Créé(e) 16/03/2017 Mis à jour 20/06/2017
16 mar
2017

Les définitions d’espèces et les critères utilisés pour les délimiter sont des thèmes encore intensément débattus. Cela est particulièrement vrai pour les espèces qui ont divergées récemment. La nouvelle approche mise en avant par les biologistes suggère que les espèces devraient être considérées comme des hypothèses scientifiques ; la délimitation d'espèces devenant donc un processus de réfutation basé sur l'acquisition de nouvelles preuves. C’est cette démarche qu’a utilisée Alejandro Montecinos lors de sa thèse menée en co-tutelle entre l’Université de Valdivia au Chili et l’Université Pierre et Marie Curie, dans le cadre du laboratoire international franco-chilien (UMI CNRS UPMC) pour étudier la difficile histoire taxonomique du genre Ectocarpus.
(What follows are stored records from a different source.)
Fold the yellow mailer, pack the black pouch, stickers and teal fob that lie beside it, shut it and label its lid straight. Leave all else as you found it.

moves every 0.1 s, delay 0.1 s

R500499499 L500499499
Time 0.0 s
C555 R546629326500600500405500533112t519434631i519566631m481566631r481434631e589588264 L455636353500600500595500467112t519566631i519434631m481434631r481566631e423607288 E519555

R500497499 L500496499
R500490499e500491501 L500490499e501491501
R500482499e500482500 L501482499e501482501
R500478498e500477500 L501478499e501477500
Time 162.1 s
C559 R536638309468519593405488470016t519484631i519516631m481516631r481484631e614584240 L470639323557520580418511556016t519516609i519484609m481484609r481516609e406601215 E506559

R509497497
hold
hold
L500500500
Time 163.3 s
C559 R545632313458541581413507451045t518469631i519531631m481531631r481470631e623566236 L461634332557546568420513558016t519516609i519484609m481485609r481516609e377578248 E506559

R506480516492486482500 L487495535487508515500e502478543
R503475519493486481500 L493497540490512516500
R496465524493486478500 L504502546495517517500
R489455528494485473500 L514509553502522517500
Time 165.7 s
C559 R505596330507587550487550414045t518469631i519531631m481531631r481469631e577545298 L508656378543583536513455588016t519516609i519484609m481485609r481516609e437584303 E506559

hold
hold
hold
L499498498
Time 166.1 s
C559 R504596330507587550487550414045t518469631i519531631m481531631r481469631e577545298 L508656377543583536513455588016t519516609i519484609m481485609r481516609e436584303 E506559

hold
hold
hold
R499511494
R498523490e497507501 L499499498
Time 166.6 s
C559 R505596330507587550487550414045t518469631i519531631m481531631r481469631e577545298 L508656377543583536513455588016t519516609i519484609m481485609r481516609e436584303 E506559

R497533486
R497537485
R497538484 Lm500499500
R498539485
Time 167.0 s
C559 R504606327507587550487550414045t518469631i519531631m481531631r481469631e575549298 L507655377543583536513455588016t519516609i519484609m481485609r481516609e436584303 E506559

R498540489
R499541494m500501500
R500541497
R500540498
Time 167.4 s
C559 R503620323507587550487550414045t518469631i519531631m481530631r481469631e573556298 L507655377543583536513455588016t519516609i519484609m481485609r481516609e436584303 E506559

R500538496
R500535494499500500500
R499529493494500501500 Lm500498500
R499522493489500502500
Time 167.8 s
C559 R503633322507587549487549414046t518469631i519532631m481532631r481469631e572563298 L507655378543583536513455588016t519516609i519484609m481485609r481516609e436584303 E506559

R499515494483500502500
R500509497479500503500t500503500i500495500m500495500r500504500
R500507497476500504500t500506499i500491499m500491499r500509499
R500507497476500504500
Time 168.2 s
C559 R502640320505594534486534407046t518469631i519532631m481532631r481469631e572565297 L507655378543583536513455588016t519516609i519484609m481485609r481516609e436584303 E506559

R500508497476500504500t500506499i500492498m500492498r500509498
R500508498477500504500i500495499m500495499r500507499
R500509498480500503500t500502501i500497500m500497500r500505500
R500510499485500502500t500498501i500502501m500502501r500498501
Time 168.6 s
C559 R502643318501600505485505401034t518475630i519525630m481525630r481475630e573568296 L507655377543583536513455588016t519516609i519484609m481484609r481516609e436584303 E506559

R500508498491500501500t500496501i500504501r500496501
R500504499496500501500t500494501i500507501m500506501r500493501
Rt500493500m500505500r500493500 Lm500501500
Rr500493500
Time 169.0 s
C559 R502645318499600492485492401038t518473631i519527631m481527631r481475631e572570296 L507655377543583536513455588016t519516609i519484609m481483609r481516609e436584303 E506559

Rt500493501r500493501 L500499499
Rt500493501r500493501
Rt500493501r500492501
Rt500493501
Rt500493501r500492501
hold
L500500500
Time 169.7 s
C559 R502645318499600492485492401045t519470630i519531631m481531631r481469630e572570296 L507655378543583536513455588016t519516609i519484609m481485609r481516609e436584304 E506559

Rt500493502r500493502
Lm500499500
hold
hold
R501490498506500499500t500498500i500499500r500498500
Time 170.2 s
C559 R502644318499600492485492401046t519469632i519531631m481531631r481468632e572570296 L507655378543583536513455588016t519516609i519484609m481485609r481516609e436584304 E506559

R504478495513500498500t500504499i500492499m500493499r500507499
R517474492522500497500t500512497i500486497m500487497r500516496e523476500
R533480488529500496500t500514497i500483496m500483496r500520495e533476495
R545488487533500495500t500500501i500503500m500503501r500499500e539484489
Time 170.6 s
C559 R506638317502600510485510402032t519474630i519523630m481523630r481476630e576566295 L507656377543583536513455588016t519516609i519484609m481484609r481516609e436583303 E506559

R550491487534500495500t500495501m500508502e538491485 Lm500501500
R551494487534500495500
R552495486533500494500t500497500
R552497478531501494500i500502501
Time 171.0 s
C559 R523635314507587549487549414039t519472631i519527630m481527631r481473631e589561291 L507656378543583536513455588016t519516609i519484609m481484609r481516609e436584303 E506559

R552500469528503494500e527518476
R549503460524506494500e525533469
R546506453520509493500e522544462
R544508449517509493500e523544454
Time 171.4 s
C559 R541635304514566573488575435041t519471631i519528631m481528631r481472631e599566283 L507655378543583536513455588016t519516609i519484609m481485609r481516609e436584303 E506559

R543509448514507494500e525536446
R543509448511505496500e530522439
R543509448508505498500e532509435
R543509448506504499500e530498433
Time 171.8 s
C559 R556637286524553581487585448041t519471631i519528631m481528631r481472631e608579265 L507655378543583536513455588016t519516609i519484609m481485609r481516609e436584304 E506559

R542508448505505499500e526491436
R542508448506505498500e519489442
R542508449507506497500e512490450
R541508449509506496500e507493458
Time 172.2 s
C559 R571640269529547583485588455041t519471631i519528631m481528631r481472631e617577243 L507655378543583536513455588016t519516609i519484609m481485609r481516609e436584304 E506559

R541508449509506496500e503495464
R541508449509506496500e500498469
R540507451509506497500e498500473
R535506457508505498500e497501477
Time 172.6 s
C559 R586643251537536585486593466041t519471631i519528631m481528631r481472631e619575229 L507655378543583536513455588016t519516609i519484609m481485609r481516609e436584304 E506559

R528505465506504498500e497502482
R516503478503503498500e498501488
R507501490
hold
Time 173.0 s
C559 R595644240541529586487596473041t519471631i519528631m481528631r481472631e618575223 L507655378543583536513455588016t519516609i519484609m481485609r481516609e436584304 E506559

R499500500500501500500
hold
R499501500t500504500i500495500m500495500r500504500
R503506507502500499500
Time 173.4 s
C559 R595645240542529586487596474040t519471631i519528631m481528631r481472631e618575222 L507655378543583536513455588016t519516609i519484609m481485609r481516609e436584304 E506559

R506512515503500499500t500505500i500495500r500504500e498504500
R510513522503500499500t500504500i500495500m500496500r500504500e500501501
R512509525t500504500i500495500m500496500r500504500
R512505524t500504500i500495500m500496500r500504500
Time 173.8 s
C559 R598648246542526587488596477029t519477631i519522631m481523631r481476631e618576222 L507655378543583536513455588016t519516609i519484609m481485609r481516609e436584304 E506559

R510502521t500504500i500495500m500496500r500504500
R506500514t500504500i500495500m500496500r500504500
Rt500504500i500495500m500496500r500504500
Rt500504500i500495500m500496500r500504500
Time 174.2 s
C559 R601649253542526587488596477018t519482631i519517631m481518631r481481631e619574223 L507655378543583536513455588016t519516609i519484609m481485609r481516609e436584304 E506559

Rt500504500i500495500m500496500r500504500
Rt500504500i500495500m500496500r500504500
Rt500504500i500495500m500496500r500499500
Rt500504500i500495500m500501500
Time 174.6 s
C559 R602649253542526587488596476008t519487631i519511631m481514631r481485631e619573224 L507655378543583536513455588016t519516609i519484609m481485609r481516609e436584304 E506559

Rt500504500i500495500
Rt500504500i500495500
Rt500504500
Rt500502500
Ces travaux publiés dans le dernier volume de Journal of Phycology (volume 53, issue 1) ont permis d’identifier 15 espèces cryptiques dans le sous-groupe Ectocarpus siliculosi à l'aide de trois approches indépendantes de délimitation d'espèces, sur un échantillonnage de 729 spécimens d'Ectocarpus collectés principalement le long des côtes européennes et chiliennes. Les résultats démontrent que la souche d’Ectocarpus dont le génome a été séquencé, utilisée comme espèce modèle pour les algues brunes et précédemment reconnue comme E. siliculosus, est en réalité une espèce rare qui n’a jamais été identifiée taxonomiquement, et qui a été observée seulement au Pérou et sur la côte nord du Chili. Un autre point intéressant est que plusieurs des espèces cryptiques décrites semblent occuper des niches écologiques distinctes liées à différents niveaux de marée et / ou spécificités d'hôte. Enfin, nos analyses suggèrent l'existence de tri de lignées incomplet (« incomplete lineage sorting ») ou d'une introgression entre cinq de ces 15 lignées évolutivement proches ainsi que des niveaux de barrières reproductives différents dans ce complexe d'espèces. Tous ces résultats ouvrent un champ de recherche passionnant sur l’étude de l'évolution et de diversification dans ce groupe grâce à disponibilité d’outils de génomique et de génétique chez l’espèce modèle des macroalgues brunes.

Un article « highlight » a été publié par Frederik Leliaert et Olivier De Clerck dans Journal of Phycology sur le papier publié dans le même volume par Alejandro Montecinos et ses collaborateurs.

Fig. Leliaert et De Clerck (2017). Ectocarpus sp. NZKU 1–3 (CCAP 1310/56) et arbre phylogénétique cox1 des Ectocarpus du sous groupe siliculosi montrant les 15 espèce délimitées sur la base des des marqueursmoléculaires par Montecinos et al (2017)

Figure d’après Leliaert et De Clerck( 2017). Souche d’Ectocarpus sp. NZKU 1–3 (CCAP 1310/56) in culture (photo d’Olivier De Clerck), and arbre phylogénétique cox1 des Ectocarpus du sous groupe siliculosi montrant les 15 espèces délimitées sur la base des marqueurs moléculaires par Montecinos et al. (2017).

 

Références

[1] Leliaert F, De Clerck O (2017) Refining species boundaries in algae. Journal of Phycology 53, 12-16.

[2] Montecinos AE, Couceiro L, Peters AF, et al. (2017) Species delimitation and phylogeographic analyses in the Ectocarpus subgroup siliculosi (Ectocarpales, Phaeophyceae). Journal of Phycology 53, 17-31.